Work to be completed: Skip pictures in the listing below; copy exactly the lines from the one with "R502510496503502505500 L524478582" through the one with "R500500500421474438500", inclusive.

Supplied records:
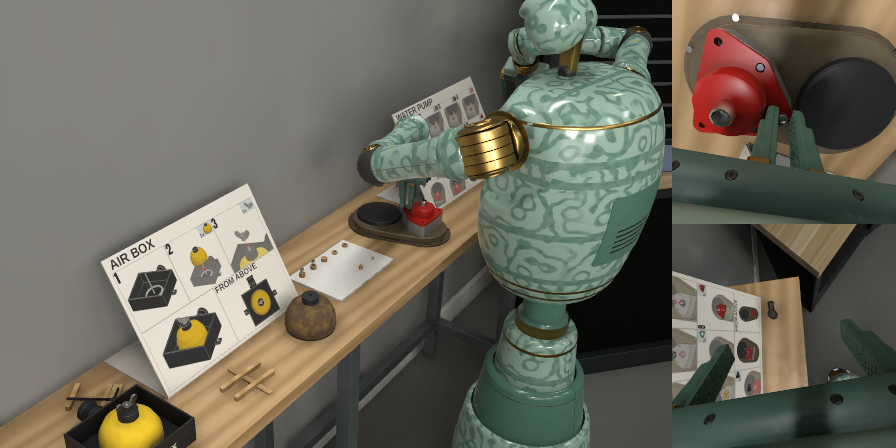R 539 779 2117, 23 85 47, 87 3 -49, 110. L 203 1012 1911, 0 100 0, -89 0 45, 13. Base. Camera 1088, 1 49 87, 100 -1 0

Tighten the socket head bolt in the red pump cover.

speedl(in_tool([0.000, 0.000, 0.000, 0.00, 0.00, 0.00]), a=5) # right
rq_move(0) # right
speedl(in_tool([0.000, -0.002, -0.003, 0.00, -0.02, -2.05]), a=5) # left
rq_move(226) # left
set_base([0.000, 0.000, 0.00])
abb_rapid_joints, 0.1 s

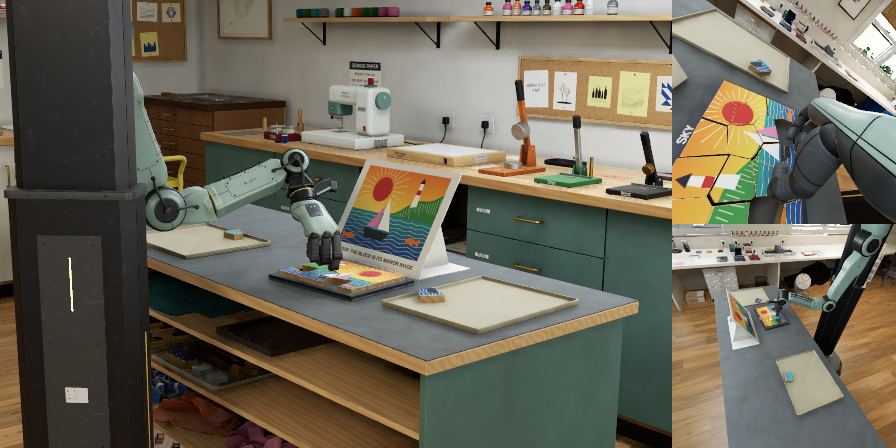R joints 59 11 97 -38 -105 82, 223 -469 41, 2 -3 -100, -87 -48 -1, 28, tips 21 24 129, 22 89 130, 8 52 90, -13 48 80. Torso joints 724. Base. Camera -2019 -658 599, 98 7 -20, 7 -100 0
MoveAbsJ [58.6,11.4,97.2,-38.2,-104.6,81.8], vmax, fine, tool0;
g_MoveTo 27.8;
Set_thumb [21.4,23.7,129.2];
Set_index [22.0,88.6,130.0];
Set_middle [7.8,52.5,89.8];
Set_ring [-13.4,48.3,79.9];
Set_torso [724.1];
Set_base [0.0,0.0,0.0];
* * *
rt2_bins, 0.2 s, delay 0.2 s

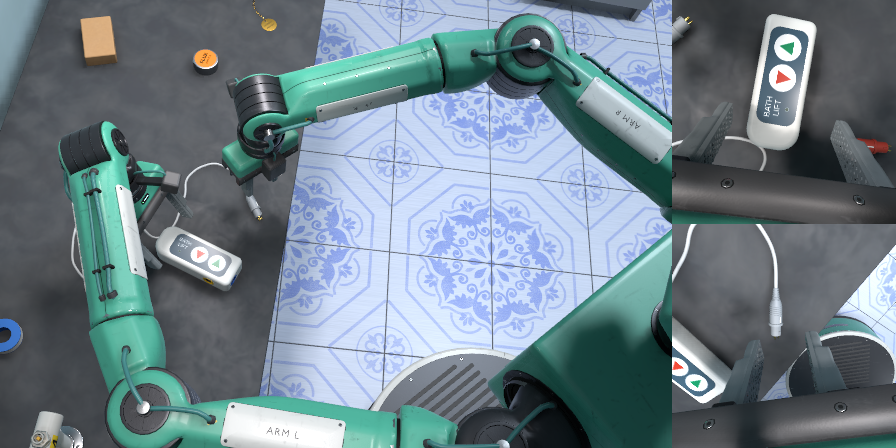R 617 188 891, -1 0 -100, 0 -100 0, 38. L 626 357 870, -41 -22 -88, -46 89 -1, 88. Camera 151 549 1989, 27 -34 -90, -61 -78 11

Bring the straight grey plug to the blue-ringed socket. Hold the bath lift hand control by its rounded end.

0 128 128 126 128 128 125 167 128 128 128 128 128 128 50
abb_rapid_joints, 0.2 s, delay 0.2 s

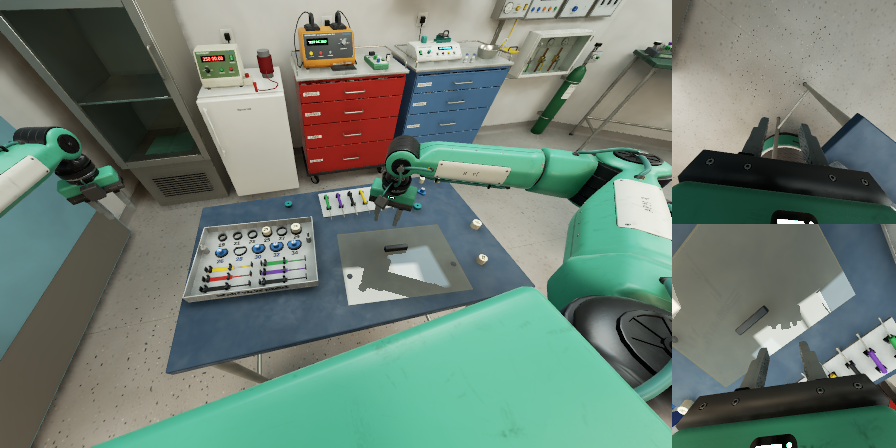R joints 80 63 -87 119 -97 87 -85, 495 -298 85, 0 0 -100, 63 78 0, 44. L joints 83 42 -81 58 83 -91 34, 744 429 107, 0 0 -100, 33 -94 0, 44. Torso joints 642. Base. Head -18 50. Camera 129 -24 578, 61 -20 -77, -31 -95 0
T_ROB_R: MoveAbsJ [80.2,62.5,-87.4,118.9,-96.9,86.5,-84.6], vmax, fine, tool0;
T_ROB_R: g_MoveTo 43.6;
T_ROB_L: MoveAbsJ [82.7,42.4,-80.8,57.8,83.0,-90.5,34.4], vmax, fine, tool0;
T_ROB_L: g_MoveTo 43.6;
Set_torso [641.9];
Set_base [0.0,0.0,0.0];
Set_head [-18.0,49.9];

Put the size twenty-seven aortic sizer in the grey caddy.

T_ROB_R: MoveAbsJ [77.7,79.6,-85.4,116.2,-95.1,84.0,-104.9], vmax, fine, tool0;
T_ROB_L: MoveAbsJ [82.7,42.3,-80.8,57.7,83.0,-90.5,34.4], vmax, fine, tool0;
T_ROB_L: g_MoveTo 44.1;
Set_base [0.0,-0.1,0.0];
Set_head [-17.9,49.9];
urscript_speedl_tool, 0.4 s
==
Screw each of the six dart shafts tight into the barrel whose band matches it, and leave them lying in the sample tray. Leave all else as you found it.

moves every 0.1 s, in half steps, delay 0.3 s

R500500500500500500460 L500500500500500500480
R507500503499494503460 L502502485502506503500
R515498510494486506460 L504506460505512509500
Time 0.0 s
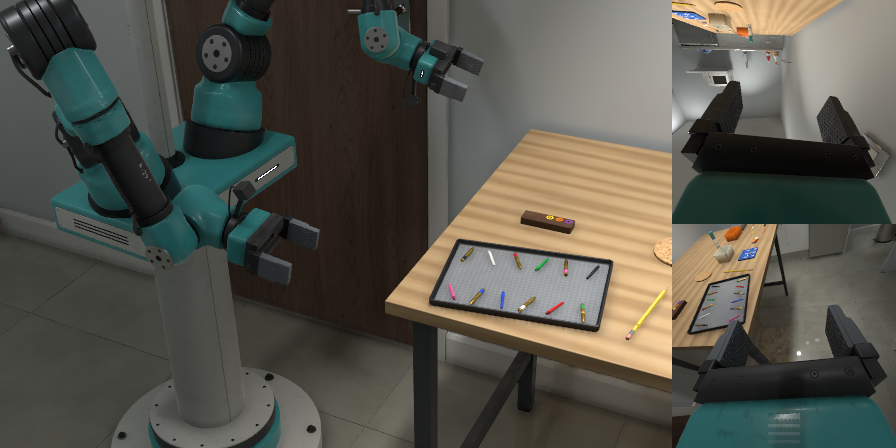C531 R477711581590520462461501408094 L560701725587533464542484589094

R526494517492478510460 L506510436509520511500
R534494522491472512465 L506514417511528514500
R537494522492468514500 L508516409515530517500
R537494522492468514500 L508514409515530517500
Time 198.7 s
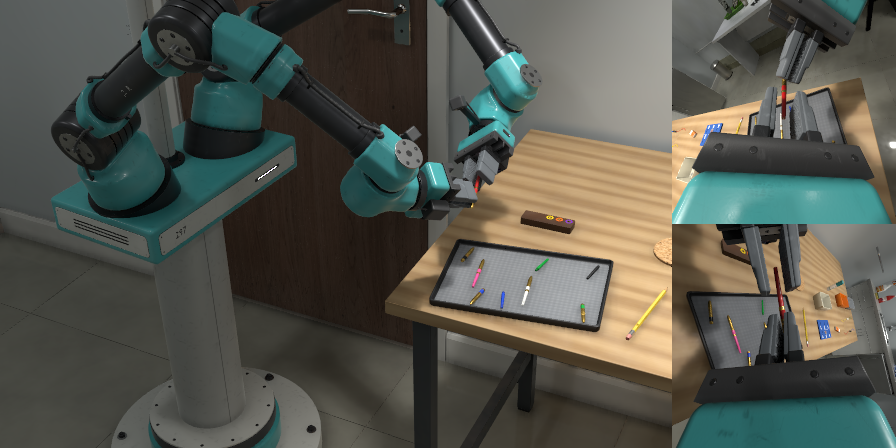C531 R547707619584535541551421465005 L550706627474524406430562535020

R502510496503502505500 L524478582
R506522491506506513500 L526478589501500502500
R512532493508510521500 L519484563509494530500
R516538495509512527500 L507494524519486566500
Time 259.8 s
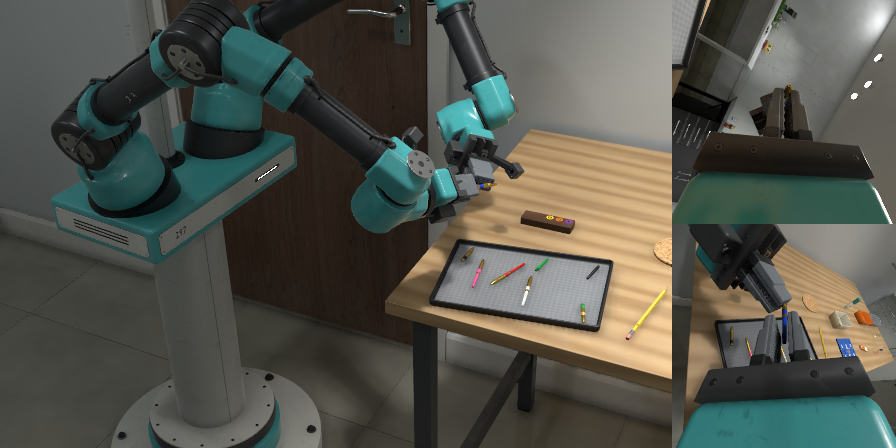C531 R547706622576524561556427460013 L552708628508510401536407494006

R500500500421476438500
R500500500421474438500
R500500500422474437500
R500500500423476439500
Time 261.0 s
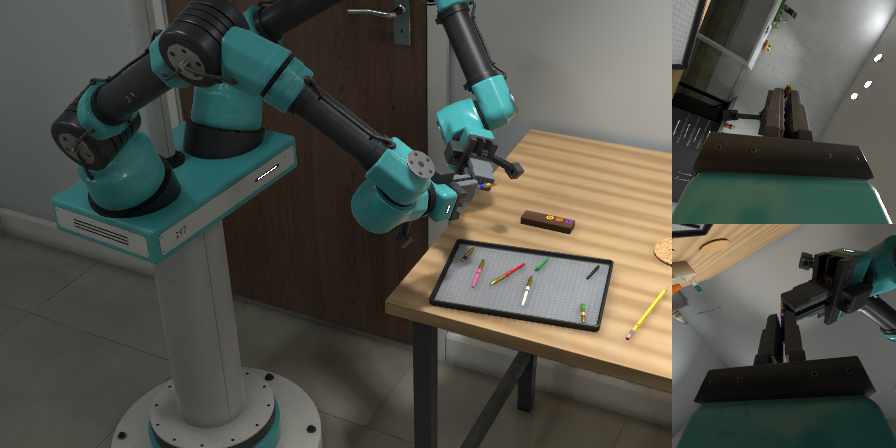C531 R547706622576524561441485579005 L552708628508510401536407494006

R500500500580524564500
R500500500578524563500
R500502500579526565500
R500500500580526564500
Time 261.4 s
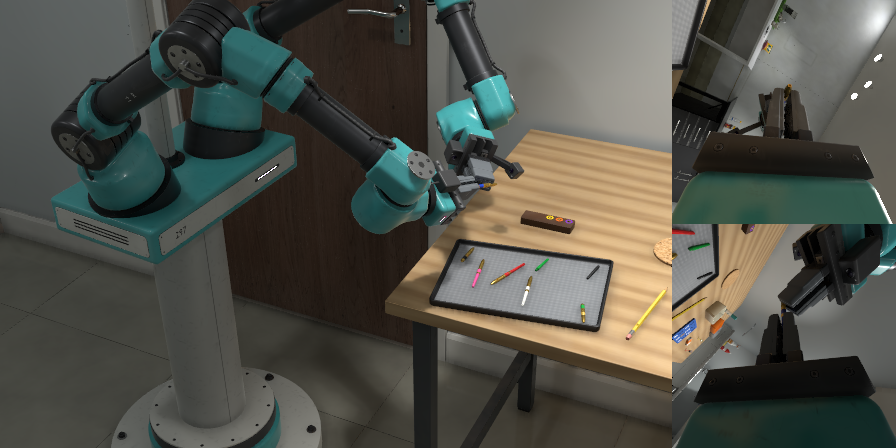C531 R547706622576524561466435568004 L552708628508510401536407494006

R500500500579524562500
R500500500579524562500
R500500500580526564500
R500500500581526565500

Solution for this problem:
R502510496503502505500 L524478582
R506522491506506513500 L526478589501500502500
R512532493508510521500 L519484563509494530500
R516538495509512527500 L507494524519486566500
Time 259.8 s
C531 R547706622576524561556427460013 L552708628508510401536407494006

R500500500421476438500
R500500500421474438500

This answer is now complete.